Within the enclosure, the inner castle is a compact, almost rectangular structure, rising above the outer wall. Its walls are even thicker, often exceeding four meters, and reinforced with their own round towers. The keep houses the principal residential and administrative quarters, including the knights' dormitories, a grand hall with rib-vaulted ceilings, storerooms, and a chapel. The chapel, located on the southern side of the inner court, is built in the Romanesque style, with a barrel-vaulted nave and a semi-circular apse. The inner ward also contains extensive service areas: kitchens, bakeries, stables, and cisterns for storing water collected from rain and an ingenious aqueduct system. The castle’s provisions allowed it to withstand sieges for months, if not years. Narrow, winding staircases link the various levels and towers, often built within the thickness of the walls themselves, allowed defenders to move unseen and protected.

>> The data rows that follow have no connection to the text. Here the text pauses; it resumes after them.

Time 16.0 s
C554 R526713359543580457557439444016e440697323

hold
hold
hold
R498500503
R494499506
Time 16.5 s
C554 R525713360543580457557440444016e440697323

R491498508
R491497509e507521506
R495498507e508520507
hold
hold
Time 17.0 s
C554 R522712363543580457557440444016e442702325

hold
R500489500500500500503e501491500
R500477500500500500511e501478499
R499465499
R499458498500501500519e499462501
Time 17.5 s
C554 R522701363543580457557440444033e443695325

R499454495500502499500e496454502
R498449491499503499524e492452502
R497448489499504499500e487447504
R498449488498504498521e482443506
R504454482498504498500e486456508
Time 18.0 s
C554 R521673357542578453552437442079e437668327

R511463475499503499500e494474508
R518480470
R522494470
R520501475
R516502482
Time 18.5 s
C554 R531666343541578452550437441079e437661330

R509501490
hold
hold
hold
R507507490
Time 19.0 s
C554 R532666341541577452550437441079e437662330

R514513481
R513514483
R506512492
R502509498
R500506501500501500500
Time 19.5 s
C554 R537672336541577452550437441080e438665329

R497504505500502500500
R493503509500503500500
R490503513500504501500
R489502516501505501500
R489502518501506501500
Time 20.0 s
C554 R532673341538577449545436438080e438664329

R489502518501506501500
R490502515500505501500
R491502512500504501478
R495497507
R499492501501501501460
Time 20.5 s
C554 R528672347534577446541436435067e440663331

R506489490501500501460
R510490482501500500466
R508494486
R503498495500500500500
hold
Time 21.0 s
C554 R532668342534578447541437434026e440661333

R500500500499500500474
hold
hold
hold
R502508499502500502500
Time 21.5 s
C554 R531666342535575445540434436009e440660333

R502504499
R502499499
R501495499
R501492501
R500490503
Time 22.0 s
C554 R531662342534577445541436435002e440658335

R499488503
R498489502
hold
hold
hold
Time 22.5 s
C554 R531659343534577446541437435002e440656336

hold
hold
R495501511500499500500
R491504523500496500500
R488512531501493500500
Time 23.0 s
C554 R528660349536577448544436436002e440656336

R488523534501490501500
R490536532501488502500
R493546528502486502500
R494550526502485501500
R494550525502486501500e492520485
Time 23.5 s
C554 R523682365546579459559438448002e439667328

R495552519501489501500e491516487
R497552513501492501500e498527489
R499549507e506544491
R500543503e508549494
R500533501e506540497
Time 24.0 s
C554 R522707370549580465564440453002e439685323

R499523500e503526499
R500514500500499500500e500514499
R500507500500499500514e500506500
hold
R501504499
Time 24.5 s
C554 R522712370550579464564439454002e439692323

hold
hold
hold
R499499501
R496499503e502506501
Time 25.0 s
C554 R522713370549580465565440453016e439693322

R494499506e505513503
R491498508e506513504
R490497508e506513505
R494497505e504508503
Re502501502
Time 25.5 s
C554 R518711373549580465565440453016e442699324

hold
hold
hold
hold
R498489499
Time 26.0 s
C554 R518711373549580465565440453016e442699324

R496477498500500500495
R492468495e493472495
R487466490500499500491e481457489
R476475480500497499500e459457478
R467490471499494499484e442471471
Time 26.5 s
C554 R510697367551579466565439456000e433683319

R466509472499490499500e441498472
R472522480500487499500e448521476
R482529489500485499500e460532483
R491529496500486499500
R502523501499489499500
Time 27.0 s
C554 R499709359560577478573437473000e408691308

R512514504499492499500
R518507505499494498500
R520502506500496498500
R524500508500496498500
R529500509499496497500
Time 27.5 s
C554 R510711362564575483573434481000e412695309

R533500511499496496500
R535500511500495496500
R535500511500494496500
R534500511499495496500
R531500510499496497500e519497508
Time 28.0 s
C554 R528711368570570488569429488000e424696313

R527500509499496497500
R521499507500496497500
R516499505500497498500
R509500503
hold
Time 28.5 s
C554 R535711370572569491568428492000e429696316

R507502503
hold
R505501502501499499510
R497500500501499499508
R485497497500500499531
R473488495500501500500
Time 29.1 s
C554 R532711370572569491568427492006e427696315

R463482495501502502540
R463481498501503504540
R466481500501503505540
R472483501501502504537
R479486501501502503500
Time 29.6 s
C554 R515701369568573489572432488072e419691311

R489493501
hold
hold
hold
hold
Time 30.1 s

Krak des Chevaliers was further protected by a broad moat cut into the bedrock, which at one time could be flooded. Beyond the moat, the slopes were kept clear of vegetation to deny attackers any cover.

== Siege and surrender ==

After beating back the Mongols across the Euphrates, the Mamluk sultan Baybars was determined to oust the Crusaders from the Holy Land and bring it under Muslim Mamluk control. Before marching on the castle, Baybars captured the smaller castles in the area, including Chastel Blanc. On 3 March 1271, Baybars' army arrived at Krak des Chevaliers. By the time the Sultan arrived the castle may already have been blockaded by Mamluk forces for several days. There are three Arabic accounts of the siege; only one, that of Ibn Shaddad, was by a contemporary although he was not present. Peasants who lived in the area had fled to the castle for safety and were kept in the outer ward. As soon as Baybars arrived he began erecting mangonels, powerful siege weapons which he would turn on the castle. According to Ibn Shaddad, two days later the first line of defences was captured by the besiegers; he was probably referring to a walled suburb outside the castle's entrance.

Rain interrupted the siege, but on 21 March a triangular outwork immediately south of Krak des Chevaliers, possibly defended by a timber palisade, was captured. On 29 March, the tower in the south-west corner was undermined and collapsed. Baybars' army attacked through the breach and on entering the outer ward where they encountered the peasants who had sought refuge in the castle.

Though the outer ward had fallen, and in the process a handful of the garrison killed, the Crusaders retreated to the more formidable inner ward. After a lull of ten days, the besiegers conveyed a letter to the garrison, supposedly from the Grand Master of the Knights Hospitaller in Tripoli which granted permission for them to surrender. Although the letter was a forgery, the garrison capitulated and the Sultan spared their lives. The new owners of the castle undertook repairs, focused mainly on the outer ward. The Hospitaller chapel was converted to a mosque and two mihrabs were added to the interior.